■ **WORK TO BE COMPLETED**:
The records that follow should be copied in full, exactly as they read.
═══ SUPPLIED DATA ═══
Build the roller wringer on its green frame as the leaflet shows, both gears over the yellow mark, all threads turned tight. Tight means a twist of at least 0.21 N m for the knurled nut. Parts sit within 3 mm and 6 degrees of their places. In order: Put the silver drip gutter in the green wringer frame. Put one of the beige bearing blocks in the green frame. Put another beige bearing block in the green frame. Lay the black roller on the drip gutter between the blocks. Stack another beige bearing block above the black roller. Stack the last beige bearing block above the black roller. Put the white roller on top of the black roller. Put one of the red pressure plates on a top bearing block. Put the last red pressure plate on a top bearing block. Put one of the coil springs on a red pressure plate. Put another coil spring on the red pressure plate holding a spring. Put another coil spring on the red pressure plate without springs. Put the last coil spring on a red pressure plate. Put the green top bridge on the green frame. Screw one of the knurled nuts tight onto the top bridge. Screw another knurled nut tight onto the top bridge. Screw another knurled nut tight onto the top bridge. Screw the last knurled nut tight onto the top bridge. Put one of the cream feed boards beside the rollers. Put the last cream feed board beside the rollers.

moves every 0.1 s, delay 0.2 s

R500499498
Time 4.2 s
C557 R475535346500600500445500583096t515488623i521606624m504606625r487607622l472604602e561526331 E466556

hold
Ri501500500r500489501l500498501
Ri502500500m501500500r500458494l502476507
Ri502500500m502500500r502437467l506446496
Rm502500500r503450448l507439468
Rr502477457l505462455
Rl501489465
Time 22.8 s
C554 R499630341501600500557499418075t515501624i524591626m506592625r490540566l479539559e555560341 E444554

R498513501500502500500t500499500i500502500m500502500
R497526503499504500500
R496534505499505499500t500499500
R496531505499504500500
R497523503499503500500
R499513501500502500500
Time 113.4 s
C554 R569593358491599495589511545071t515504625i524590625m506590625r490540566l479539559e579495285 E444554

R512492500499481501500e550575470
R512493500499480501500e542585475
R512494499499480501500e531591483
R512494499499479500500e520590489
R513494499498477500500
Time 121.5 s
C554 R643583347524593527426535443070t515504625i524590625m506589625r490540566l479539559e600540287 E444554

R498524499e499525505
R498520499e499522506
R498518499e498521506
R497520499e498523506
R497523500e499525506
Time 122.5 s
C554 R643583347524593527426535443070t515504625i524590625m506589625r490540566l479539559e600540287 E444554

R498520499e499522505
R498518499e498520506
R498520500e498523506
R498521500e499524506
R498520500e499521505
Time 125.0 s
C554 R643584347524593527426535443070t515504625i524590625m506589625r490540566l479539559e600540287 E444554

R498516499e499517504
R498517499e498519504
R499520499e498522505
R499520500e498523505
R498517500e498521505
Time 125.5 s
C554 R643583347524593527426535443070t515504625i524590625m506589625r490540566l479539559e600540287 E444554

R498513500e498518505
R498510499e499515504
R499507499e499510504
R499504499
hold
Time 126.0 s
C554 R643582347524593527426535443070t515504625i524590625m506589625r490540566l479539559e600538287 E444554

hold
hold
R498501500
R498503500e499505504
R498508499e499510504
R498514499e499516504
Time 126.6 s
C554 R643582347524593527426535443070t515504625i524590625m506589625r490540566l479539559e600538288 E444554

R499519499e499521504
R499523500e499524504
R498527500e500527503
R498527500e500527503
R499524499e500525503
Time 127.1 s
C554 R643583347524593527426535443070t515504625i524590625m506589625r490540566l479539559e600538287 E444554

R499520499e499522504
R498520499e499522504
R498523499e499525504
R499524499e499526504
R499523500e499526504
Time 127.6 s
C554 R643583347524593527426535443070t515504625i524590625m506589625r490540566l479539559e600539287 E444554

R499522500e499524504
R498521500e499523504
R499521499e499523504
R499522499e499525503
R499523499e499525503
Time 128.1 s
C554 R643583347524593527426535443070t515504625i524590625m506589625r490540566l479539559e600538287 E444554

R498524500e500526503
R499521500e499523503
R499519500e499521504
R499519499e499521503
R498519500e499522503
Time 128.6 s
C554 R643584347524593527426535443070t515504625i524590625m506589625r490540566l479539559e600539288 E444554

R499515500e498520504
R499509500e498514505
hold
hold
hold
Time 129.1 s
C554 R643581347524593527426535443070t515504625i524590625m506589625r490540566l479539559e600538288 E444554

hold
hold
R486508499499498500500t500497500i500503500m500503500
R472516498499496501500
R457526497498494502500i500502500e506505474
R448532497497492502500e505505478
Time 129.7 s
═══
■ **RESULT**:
Build the roller wringer on its green frame as the leaflet shows, both gears over the yellow mark, all threads turned tight. Tight means a twist of at least 0.21 N m for the knurled nut. Parts sit within 3 mm and 6 degrees of their places. In order: Put the silver drip gutter in the green wringer frame. Put one of the beige bearing blocks in the green frame. Put another beige bearing block in the green frame. Lay the black roller on the drip gutter between the blocks. Stack another beige bearing block above the black roller. Stack the last beige bearing block above the black roller. Put the white roller on top of the black roller. Put one of the red pressure plates on a top bearing block. Put the last red pressure plate on a top bearing block. Put one of the coil springs on a red pressure plate. Put another coil spring on the red pressure plate holding a spring. Put another coil spring on the red pressure plate without springs. Put the last coil spring on a red pressure plate. Put the green top bridge on the green frame. Screw one of the knurled nuts tight onto the top bridge. Screw another knurled nut tight onto the top bridge. Screw another knurled nut tight onto the top bridge. Screw the last knurled nut tight onto the top bridge. Put one of the cream feed boards beside the rollers. Put the last cream feed board beside the rollers.

moves every 0.1 s, delay 0.2 s

R500499498
Time 4.2 s
C557 R475535346500600500445500583096t515488623i521606624m504606625r487607622l472604602e561526331 E466556

hold
Ri501500500r500489501l500498501
Ri502500500m501500500r500458494l502476507
Ri502500500m502500500r502437467l506446496
Rm502500500r503450448l507439468
Rr502477457l505462455
Rl501489465
Time 22.8 s
C554 R499630341501600500557499418075t515501624i524591626m506592625r490540566l479539559e555560341 E444554

R498513501500502500500t500499500i500502500m500502500
R497526503499504500500
R496534505499505499500t500499500
R496531505499504500500
R497523503499503500500
R499513501500502500500
Time 113.4 s
C554 R569593358491599495589511545071t515504625i524590625m506590625r490540566l479539559e579495285 E444554

R512492500499481501500e550575470
R512493500499480501500e542585475
R512494499499480501500e531591483
R512494499499479500500e520590489
R513494499498477500500
Time 121.5 s
C554 R643583347524593527426535443070t515504625i524590625m506589625r490540566l479539559e600540287 E444554

R498524499e499525505
R498520499e499522506
R498518499e498521506
R497520499e498523506
R497523500e499525506
Time 122.5 s
C554 R643583347524593527426535443070t515504625i524590625m506589625r490540566l479539559e600540287 E444554

R498520499e499522505
R498518499e498520506
R498520500e498523506
R498521500e499524506
R498520500e499521505
Time 125.0 s
C554 R643584347524593527426535443070t515504625i524590625m506589625r490540566l479539559e600540287 E444554

R498516499e499517504
R498517499e498519504
R499520499e498522505
R499520500e498523505
R498517500e498521505
Time 125.5 s
C554 R643583347524593527426535443070t515504625i524590625m506589625r490540566l479539559e600540287 E444554

R498513500e498518505
R498510499e499515504
R499507499e499510504
R499504499
hold
Time 126.0 s
C554 R643582347524593527426535443070t515504625i524590625m506589625r490540566l479539559e600538287 E444554

hold
hold
R498501500
R498503500e499505504
R498508499e499510504
R498514499e499516504
Time 126.6 s
C554 R643582347524593527426535443070t515504625i524590625m506589625r490540566l479539559e600538288 E444554

R499519499e499521504
R499523500e499524504
R498527500e500527503
R498527500e500527503
R499524499e500525503
Time 127.1 s
C554 R643583347524593527426535443070t515504625i524590625m506589625r490540566l479539559e600538287 E444554

R499520499e499522504
R498520499e499522504
R498523499e499525504
R499524499e499526504
R499523500e499526504
Time 127.6 s
C554 R643583347524593527426535443070t515504625i524590625m506589625r490540566l479539559e600539287 E444554

R499522500e499524504
R498521500e499523504
R499521499e499523504
R499522499e499525503
R499523499e499525503
Time 128.1 s
C554 R643583347524593527426535443070t515504625i524590625m506589625r490540566l479539559e600538287 E444554

R498524500e500526503
R499521500e499523503
R499519500e499521504
R499519499e499521503
R498519500e499522503
Time 128.6 s
C554 R643584347524593527426535443070t515504625i524590625m506589625r490540566l479539559e600539288 E444554

R499515500e498520504
R499509500e498514505
hold
hold
hold
Time 129.1 s
C554 R643581347524593527426535443070t515504625i524590625m506589625r490540566l479539559e600538288 E444554

hold
hold
R486508499499498500500t500497500i500503500m500503500
R472516498499496501500
R457526497498494502500i500502500e506505474
R448532497497492502500e505505478
Time 129.7 s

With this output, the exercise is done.